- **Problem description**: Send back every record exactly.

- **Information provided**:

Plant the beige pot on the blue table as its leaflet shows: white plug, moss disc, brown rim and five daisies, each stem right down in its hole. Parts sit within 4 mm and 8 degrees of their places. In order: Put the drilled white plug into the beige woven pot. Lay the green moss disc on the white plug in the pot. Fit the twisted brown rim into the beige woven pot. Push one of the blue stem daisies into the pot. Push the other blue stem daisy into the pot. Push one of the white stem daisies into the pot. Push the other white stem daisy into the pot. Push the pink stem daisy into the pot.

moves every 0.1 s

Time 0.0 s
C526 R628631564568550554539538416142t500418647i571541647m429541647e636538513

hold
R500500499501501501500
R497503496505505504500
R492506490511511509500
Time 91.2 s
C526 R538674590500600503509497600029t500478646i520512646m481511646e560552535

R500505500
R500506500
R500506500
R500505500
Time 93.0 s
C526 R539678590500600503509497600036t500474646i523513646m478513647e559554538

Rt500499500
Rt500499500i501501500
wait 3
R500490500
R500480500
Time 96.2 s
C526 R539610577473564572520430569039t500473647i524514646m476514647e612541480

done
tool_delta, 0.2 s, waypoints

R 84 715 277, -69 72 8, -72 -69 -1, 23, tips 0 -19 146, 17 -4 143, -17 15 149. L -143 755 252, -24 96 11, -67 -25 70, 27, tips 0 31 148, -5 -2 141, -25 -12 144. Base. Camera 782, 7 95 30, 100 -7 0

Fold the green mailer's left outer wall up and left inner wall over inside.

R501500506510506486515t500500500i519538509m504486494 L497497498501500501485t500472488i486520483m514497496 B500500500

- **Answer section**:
Plant the beige pot on the blue table as its leaflet shows: white plug, moss disc, brown rim and five daisies, each stem right down in its hole. Parts sit within 4 mm and 8 degrees of their places. In order: Put the drilled white plug into the beige woven pot. Lay the green moss disc on the white plug in the pot. Fit the twisted brown rim into the beige woven pot. Push one of the blue stem daisies into the pot. Push the other blue stem daisy into the pot. Push one of the white stem daisies into the pot. Push the other white stem daisy into the pot. Push the pink stem daisy into the pot.

moves every 0.1 s

Time 0.0 s
C526 R628631564568550554539538416142t500418647i571541647m429541647e636538513

hold
R500500499501501501500
R497503496505505504500
R492506490511511509500
Time 91.2 s
C526 R538674590500600503509497600029t500478646i520512646m481511646e560552535

R500505500
R500506500
R500506500
R500505500
Time 93.0 s
C526 R539678590500600503509497600036t500474646i523513646m478513647e559554538

Rt500499500
Rt500499500i501501500
wait 3
R500490500
R500480500
Time 96.2 s
C526 R539610577473564572520430569039t500473647i524514646m476514647e612541480

done
tool_delta, 0.2 s, waypoints

R 84 715 277, -69 72 8, -72 -69 -1, 23, tips 0 -19 146, 17 -4 143, -17 15 149. L -143 755 252, -24 96 11, -67 -25 70, 27, tips 0 31 148, -5 -2 141, -25 -12 144. Base. Camera 782, 7 95 30, 100 -7 0

Fold the green mailer's left outer wall up and left inner wall over inside.

R501500506510506486515t500500500i519538509m504486494 L497497498501500501485t500472488i486520483m514497496 B500500500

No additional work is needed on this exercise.